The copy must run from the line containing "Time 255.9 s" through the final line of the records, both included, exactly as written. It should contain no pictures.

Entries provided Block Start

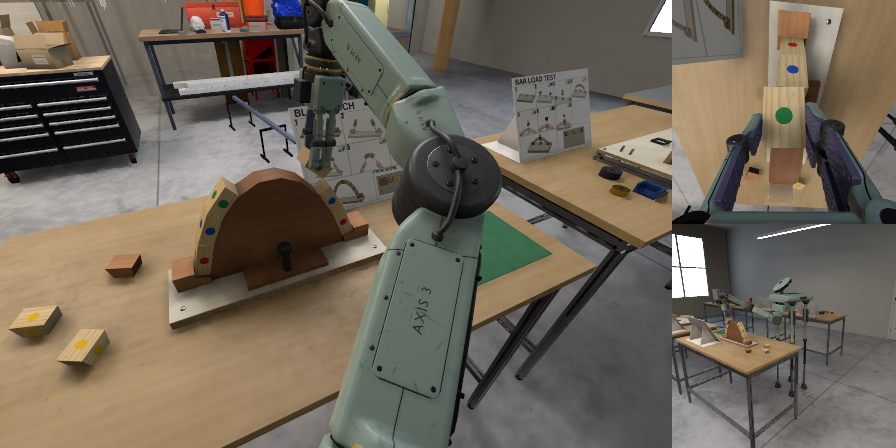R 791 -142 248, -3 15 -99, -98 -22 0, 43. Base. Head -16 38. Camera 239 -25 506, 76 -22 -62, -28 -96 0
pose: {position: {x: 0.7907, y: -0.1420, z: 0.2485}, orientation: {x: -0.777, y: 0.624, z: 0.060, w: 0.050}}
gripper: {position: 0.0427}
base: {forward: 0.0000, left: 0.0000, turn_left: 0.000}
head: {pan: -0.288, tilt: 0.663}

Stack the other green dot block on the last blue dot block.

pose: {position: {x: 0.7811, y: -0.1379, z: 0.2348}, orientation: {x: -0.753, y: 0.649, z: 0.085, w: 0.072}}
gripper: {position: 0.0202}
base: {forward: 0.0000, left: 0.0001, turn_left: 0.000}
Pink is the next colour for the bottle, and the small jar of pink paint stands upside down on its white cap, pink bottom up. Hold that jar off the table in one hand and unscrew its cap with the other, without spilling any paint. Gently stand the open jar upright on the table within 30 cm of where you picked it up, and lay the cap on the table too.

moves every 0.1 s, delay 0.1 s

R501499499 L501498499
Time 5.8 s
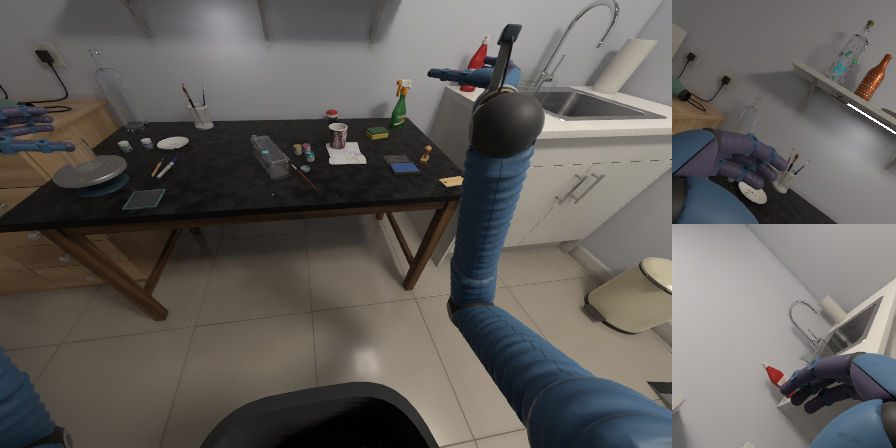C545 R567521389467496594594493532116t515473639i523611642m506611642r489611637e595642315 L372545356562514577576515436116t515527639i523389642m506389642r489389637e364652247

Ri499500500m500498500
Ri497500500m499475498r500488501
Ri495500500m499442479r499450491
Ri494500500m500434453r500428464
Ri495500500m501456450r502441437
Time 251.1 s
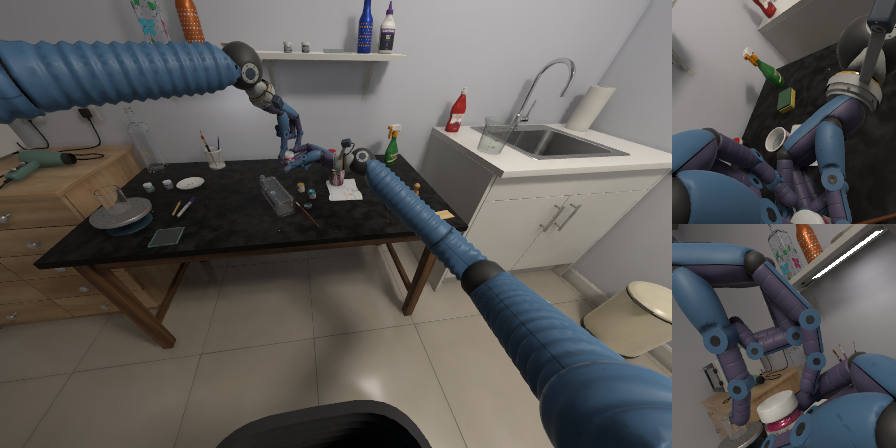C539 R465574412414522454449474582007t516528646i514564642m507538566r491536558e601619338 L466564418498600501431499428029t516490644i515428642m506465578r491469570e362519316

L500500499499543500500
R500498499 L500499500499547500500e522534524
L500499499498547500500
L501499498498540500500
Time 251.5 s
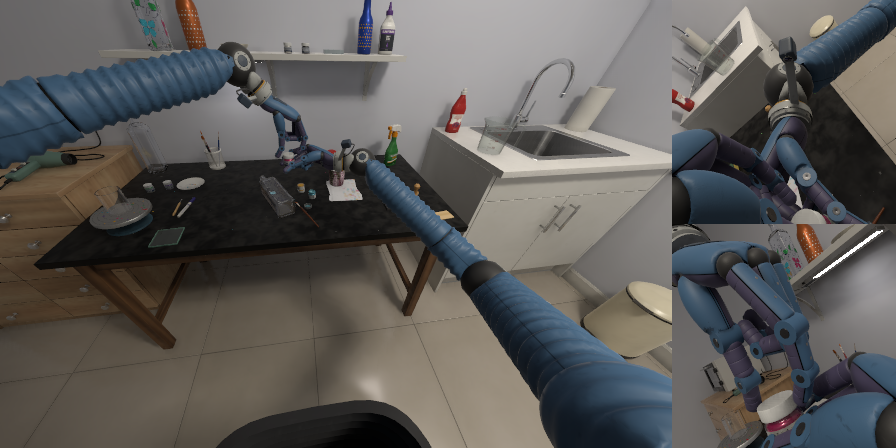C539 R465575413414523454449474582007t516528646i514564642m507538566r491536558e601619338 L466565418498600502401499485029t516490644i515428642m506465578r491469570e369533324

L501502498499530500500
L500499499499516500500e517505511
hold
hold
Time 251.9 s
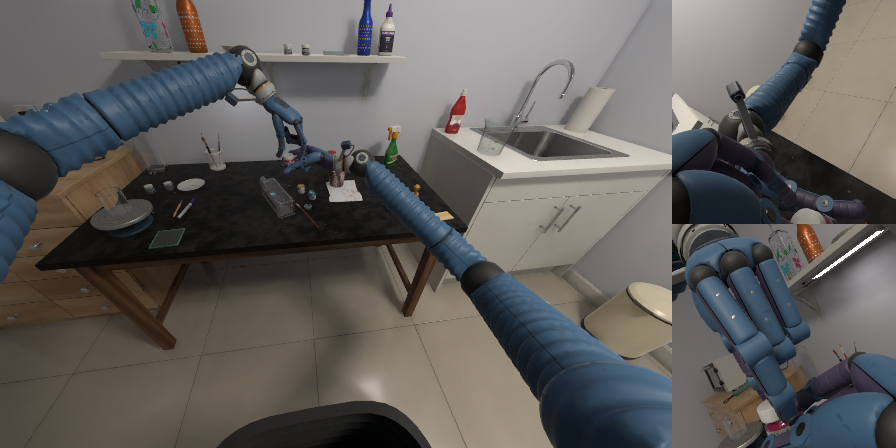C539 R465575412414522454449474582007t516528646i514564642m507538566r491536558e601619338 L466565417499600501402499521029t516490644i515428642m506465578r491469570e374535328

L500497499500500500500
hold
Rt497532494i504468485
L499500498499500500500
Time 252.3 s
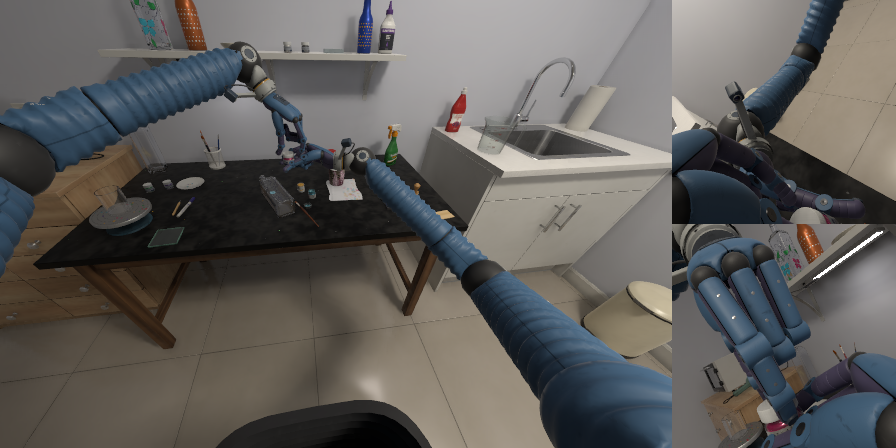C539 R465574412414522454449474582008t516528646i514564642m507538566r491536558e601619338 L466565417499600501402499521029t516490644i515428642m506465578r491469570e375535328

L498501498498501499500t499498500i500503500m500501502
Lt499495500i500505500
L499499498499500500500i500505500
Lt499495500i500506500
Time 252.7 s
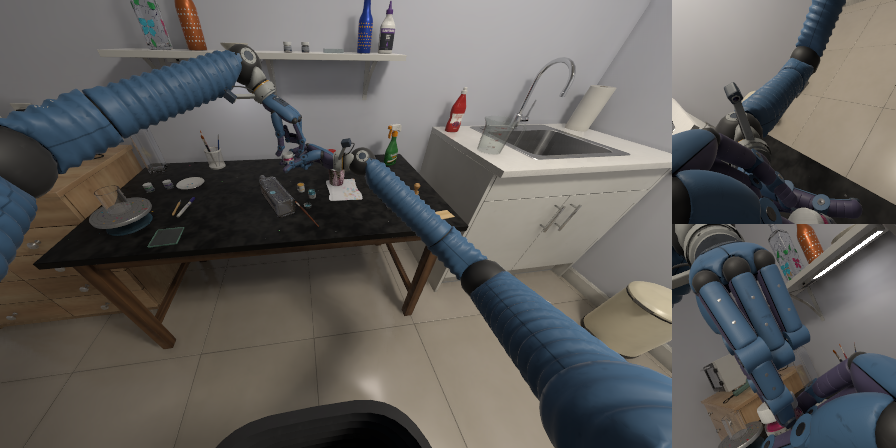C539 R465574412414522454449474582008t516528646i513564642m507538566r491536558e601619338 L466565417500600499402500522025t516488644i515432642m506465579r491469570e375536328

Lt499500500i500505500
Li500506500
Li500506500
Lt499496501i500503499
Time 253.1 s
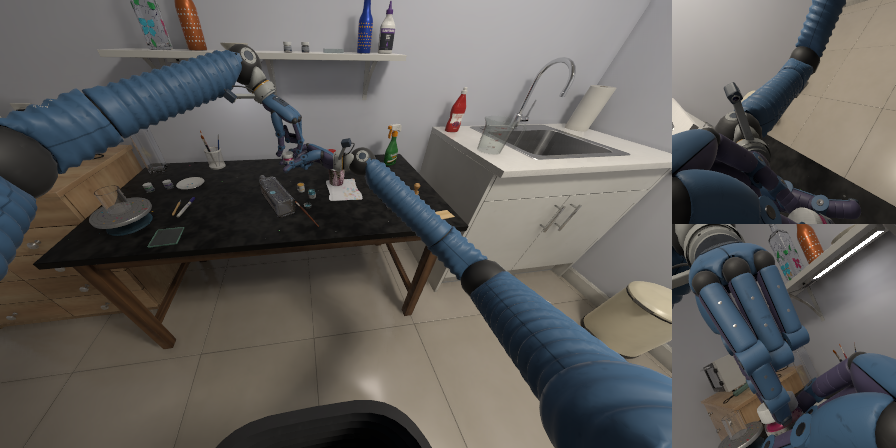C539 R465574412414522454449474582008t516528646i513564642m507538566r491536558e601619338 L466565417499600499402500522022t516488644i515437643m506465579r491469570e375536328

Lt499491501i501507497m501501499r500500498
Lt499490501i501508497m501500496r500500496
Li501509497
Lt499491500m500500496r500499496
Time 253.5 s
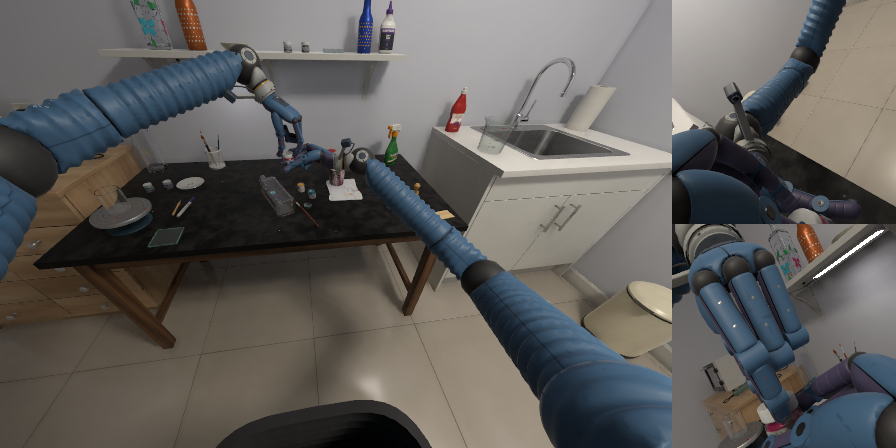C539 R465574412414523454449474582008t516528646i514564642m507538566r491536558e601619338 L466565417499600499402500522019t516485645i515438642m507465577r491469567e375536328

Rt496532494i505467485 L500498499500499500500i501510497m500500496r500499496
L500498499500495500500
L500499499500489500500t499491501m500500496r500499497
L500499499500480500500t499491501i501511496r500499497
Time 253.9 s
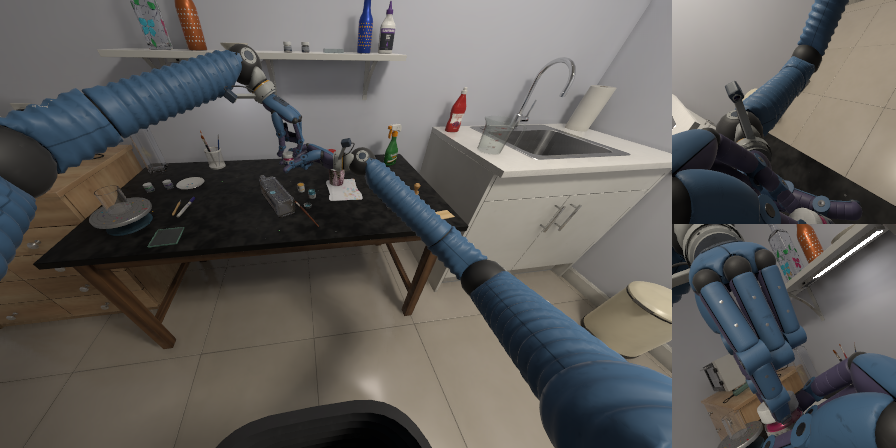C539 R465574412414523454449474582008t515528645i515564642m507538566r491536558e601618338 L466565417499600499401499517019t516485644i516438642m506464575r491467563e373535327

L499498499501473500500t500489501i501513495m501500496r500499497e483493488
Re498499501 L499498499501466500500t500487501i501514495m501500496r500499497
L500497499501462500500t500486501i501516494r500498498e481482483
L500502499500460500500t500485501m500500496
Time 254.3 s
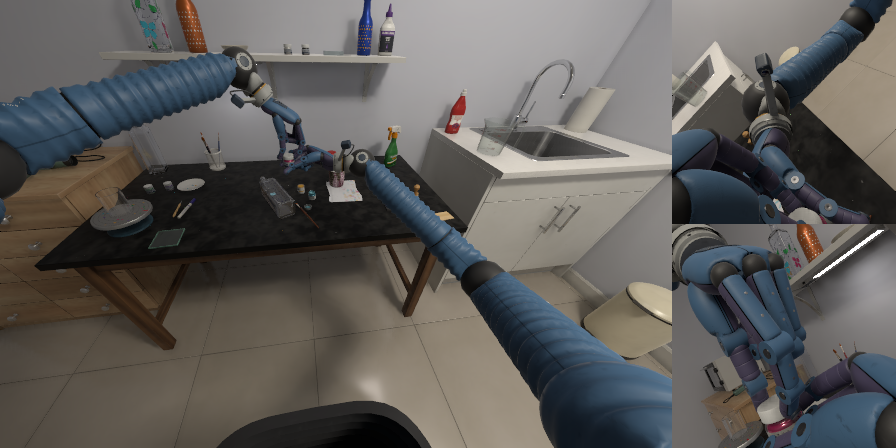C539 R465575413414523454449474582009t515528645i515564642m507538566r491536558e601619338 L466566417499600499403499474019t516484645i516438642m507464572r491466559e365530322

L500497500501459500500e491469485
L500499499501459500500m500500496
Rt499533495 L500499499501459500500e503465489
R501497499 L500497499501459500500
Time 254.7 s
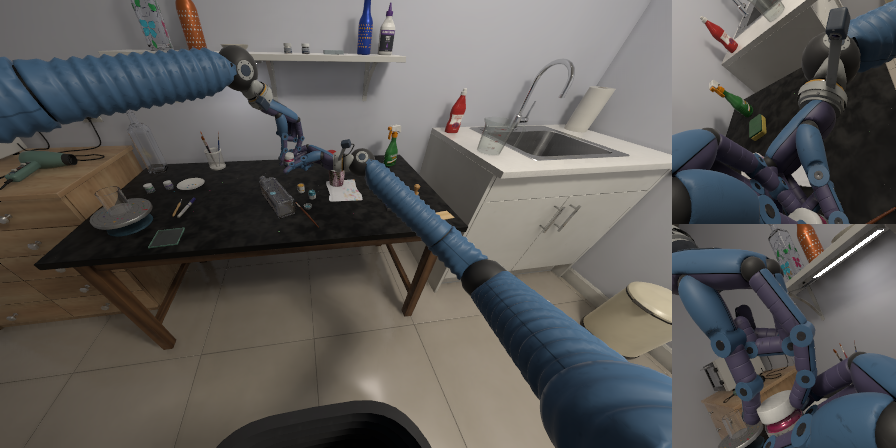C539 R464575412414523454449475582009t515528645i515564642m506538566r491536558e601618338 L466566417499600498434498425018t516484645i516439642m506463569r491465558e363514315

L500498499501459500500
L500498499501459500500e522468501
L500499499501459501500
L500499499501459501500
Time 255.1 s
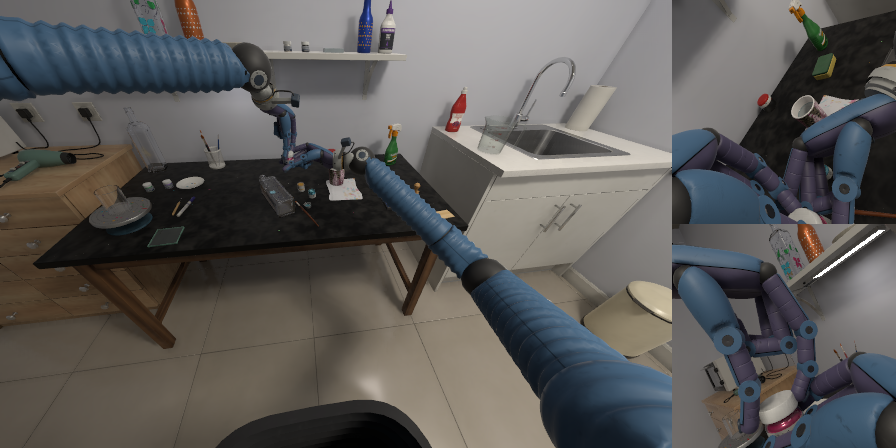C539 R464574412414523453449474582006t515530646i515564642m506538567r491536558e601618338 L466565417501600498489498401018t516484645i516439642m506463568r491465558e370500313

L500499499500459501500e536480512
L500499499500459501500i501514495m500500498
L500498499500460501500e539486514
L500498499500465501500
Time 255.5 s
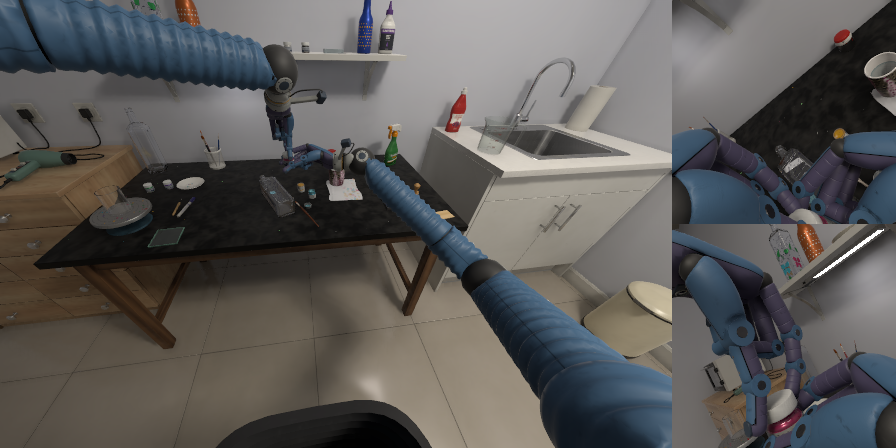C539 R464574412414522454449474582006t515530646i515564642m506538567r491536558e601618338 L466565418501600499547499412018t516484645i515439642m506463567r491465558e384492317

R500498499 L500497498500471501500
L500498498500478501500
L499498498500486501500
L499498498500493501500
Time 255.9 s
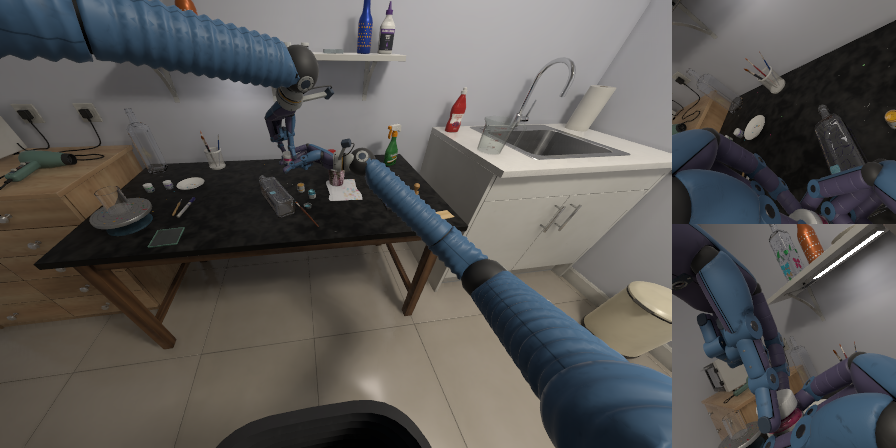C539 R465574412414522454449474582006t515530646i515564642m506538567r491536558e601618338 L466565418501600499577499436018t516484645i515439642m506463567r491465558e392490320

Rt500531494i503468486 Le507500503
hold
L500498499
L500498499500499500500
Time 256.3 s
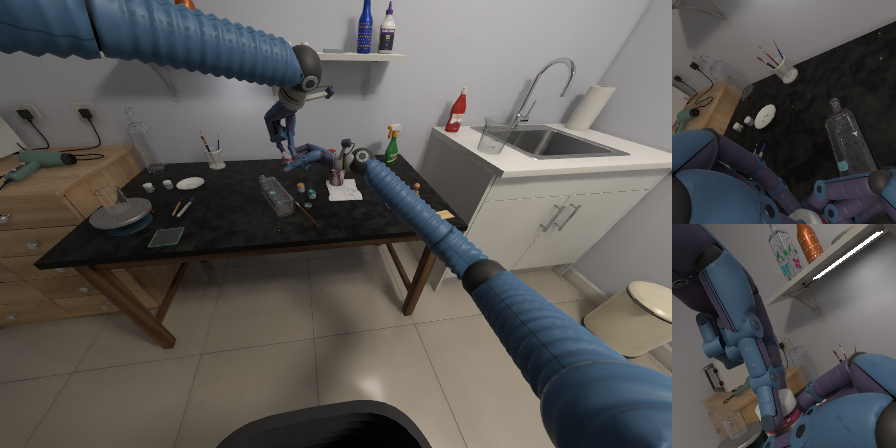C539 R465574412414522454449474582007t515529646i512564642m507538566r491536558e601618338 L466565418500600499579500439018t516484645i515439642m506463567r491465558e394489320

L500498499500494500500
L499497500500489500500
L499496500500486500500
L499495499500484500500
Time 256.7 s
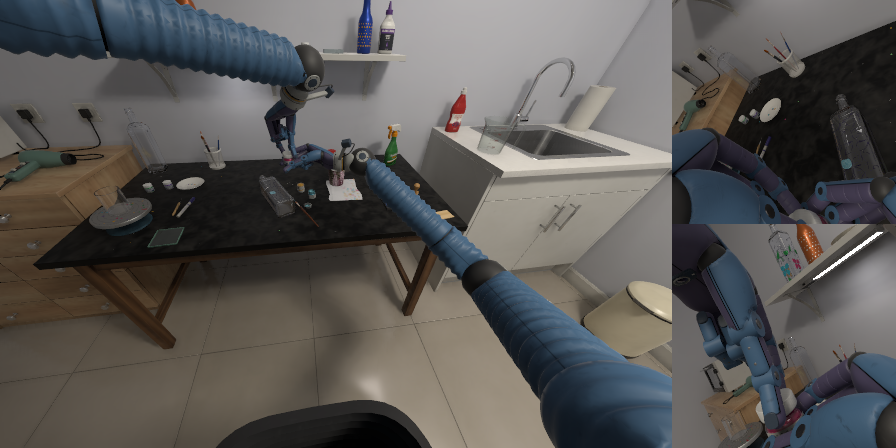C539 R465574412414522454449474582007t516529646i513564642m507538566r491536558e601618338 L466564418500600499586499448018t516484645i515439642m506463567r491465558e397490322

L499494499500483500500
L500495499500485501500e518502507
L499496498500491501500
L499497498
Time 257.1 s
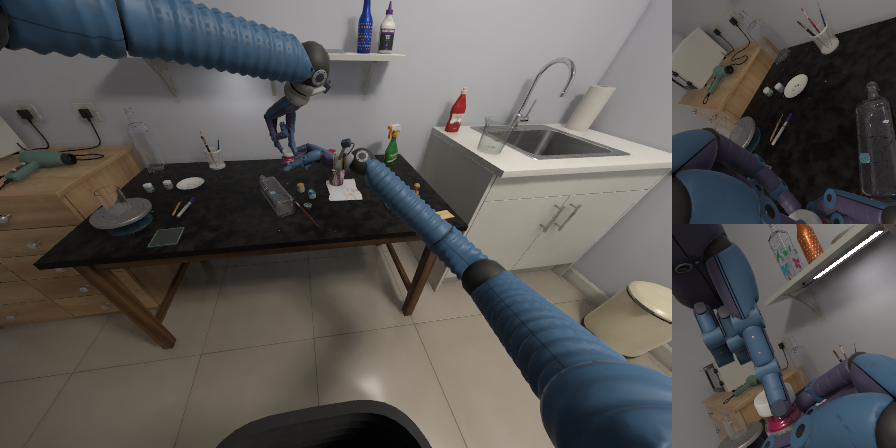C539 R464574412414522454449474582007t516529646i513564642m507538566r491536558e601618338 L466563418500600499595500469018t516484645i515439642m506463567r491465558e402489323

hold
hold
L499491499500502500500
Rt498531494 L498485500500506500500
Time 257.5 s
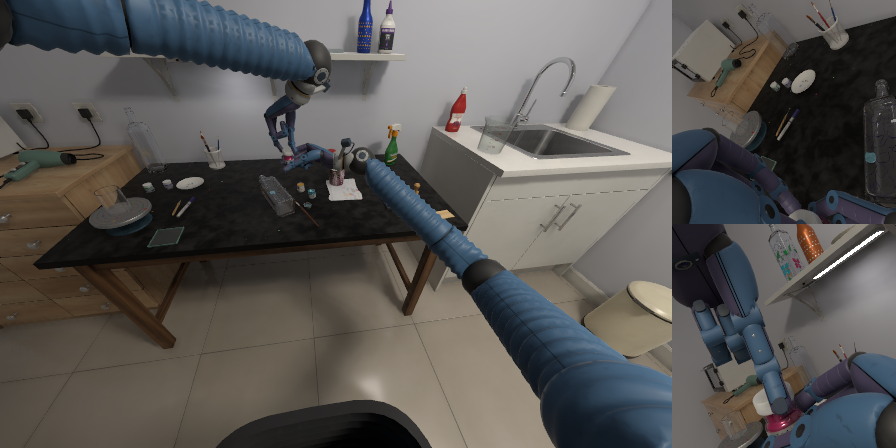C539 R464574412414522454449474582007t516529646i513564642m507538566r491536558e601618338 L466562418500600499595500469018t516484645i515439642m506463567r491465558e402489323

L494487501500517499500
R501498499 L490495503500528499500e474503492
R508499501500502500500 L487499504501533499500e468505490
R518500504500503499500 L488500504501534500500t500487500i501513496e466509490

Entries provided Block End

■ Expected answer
Time 255.9 s
C539 R465574412414522454449474582006t515530646i515564642m506538567r491536558e601618338 L466565418501600499577499436018t516484645i515439642m506463567r491465558e392490320

Rt500531494i503468486 Le507500503
hold
L500498499
L500498499500499500500
Time 256.3 s
C539 R465574412414522454449474582007t515529646i512564642m507538566r491536558e601618338 L466565418500600499579500439018t516484645i515439642m506463567r491465558e394489320

L500498499500494500500
L499497500500489500500
L499496500500486500500
L499495499500484500500
Time 256.7 s
C539 R465574412414522454449474582007t516529646i513564642m507538566r491536558e601618338 L466564418500600499586499448018t516484645i515439642m506463567r491465558e397490322

L499494499500483500500
L500495499500485501500e518502507
L499496498500491501500
L499497498
Time 257.1 s
C539 R464574412414522454449474582007t516529646i513564642m507538566r491536558e601618338 L466563418500600499595500469018t516484645i515439642m506463567r491465558e402489323

hold
hold
L499491499500502500500
Rt498531494 L498485500500506500500
Time 257.5 s
C539 R464574412414522454449474582007t516529646i513564642m507538566r491536558e601618338 L466562418500600499595500469018t516484645i515439642m506463567r491465558e402489323

L494487501500517499500
R501498499 L490495503500528499500e474503492
R508499501500502500500 L487499504501533499500e468505490
R518500504500503499500 L488500504501534500500t500487500i501513496e466509490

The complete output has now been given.